Appeal from an order of the Supreme Court (Williams, J.), entered August 25, 1992 in Sullivan County, which denied plaintiff’s motion for summary judgment.
Plaintiff commenced this action to recover $28,000 paid to defendants Kipp Osborne and Margot Osborne, its insureds, in exchange for a subrogation receipt in satisfaction of a claim made on their homeowner’s policy after their property and its contents had been demolished by a truck owned and operated by defendant Charles Gregg. At the time this action was commenced, the Osbornes also had pending a Federal civil action against Gregg in which plaintiff neither participated nor gave its consent. Ultimately, the Osbornes settled with Gregg and State Farm Insurance Company, his liability insurance carrier, for the sum of $62,000, which was in excess of the $50,000 policy limit, Gregg having paid $12,000 personally. Plaintiff avows that it consented to the settlement.

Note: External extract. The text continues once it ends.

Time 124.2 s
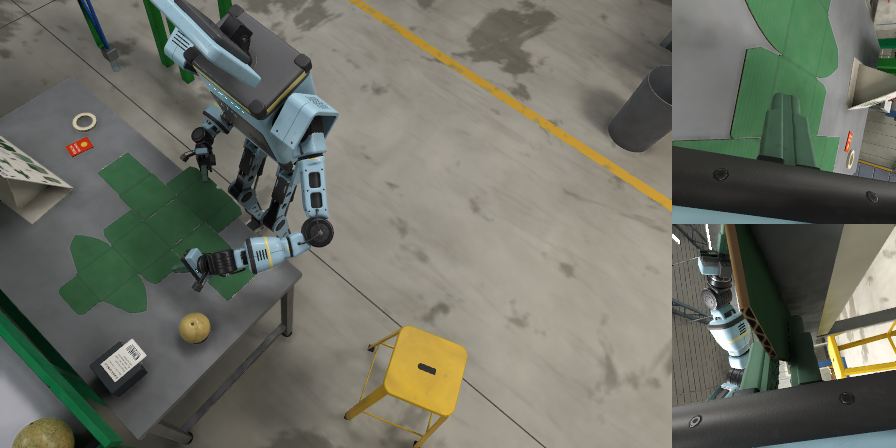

The basis of this lawsuit by plaintiff is its contention that the subrogation receipt* signed by the Osbornes as a condition to receiving the $28,000 policy limit on their homeowner’s policy entitles it to repayment of the first $28,000 paid by or on behalf of the tortfeasor. In opposition, the Osbornes contend they owe nothing to plaintiff because the total of $90,000 received has not wholly covered their loss. Supreme Court, relying upon Hamilton Fire Ins. Co. v Greger (246 NY 162), agreed with the Osbornes and denied plaintiff’s motion for summary judgment, finding that plaintiff had not demonstrated that the Osbornes received anything in excess of their actual damages. On this appeal, plaintiff contends that the facts more closely resemble those in Aetna Cas. & Sur. Co. v Bekins Van Lines Co. (67 NY2d 901) than found in Hamilton Fire Ins. Co. v Greger (supra). We disagree and affirm.

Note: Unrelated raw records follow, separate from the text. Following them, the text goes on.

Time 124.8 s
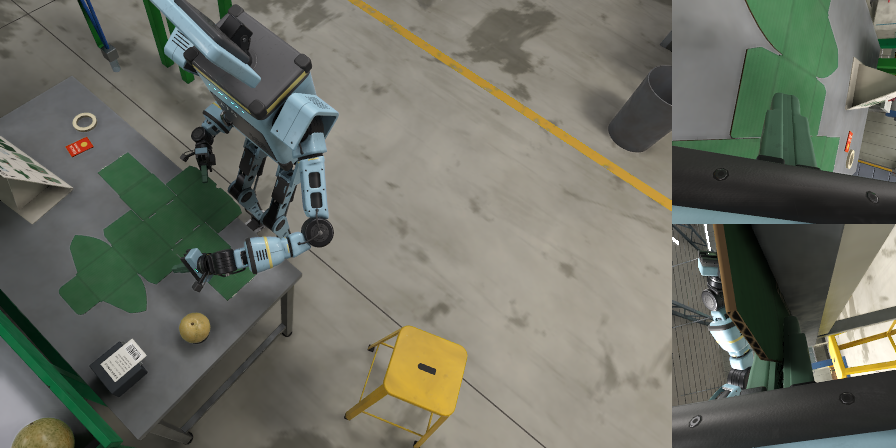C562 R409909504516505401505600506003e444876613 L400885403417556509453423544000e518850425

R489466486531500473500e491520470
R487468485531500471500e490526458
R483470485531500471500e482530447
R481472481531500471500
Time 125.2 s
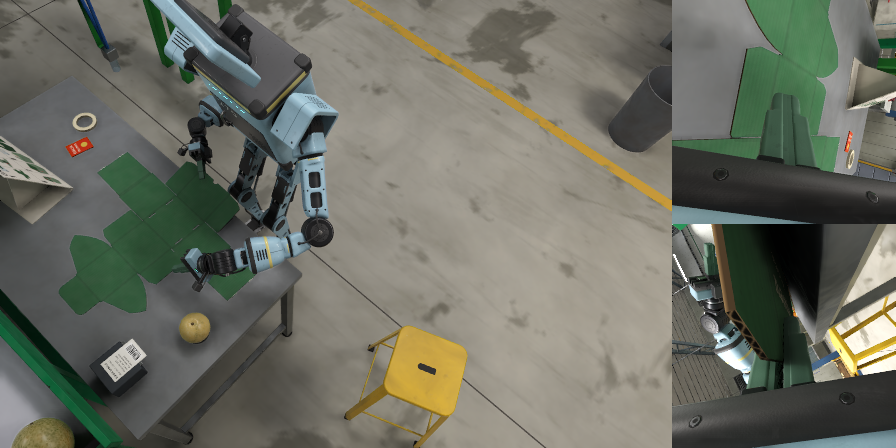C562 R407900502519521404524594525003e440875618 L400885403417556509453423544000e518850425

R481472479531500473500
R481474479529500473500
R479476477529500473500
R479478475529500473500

In Aetna Cas. & Sur. Co. v Bekins Van Lines Co. (supra) the action was brought by an insurer under its subrogation rights *797against the third-party tortfeasor, who settled with the insured with knowledge of the insurer’s subrogation rights but without its consent. It was also argued that the insured’s actual damages exceeded the amount received and the paying tortfeasor was a common carrier whose liability was limited by a contractually agreed-upon "released value”, the sum it had paid the insured. The tortfeasor was required to make a further payment to the insurance company.
In Hamilton Fire Ins. Co. v Gregor (supra), the action was by an insurance company against its own insured. After receipt of payment from his own carrier representing only a portion of his total loss, the insured brought an action against the tortfeasor which was thereafter settled. The settlement was in compromise and did not state that it constituted payment in full of the damages suffered. Accordingly, the court found that the insurance company had failed to sustain its theory that the insured had received money equitably belonging to his insurance company (supra, at 167). Moreover, if the tortfeasor’s settlement occurred after it had learned of the subrogation right, but without the insurance company’s consent, the settlement would not have destroyed the insurance company’s right to proceed in a subrogation action (see, supra, at 167).

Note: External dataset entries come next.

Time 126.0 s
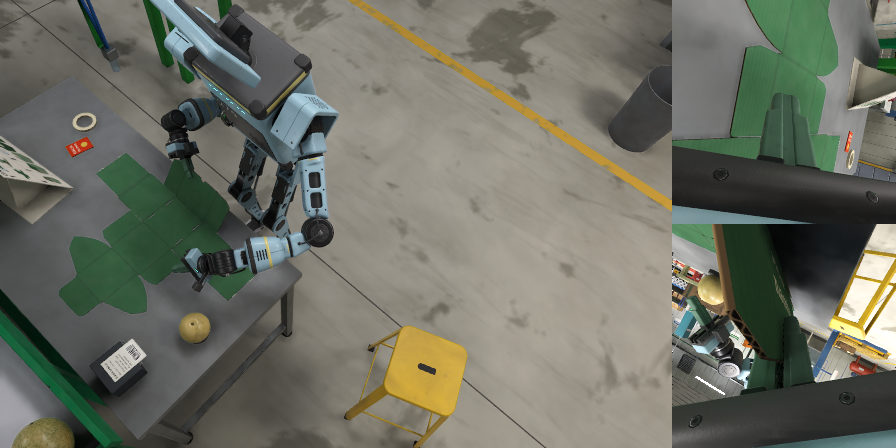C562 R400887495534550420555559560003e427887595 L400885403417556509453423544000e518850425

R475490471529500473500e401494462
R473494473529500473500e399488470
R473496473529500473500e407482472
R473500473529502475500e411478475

Accordingly, plaintiff is entitled to compensation from the Osbornes only if the Osbornes have received more than the actual amount of damages suffered at the hands of the tortfeasor. Since that remains an unresolved issue of fact on which plaintiff bears the burden of proof, Supreme Court properly denied plaintiff’s motion for summary judgment.
Cardona, P. J., Crew III, Casey and Peters, JJ., concur. Ordered that the order is affirmed, with costs.
In relevant part the receipt states that "to the extent of said payment the undersigned hereby subrogates * * * claims * * * for the loss”.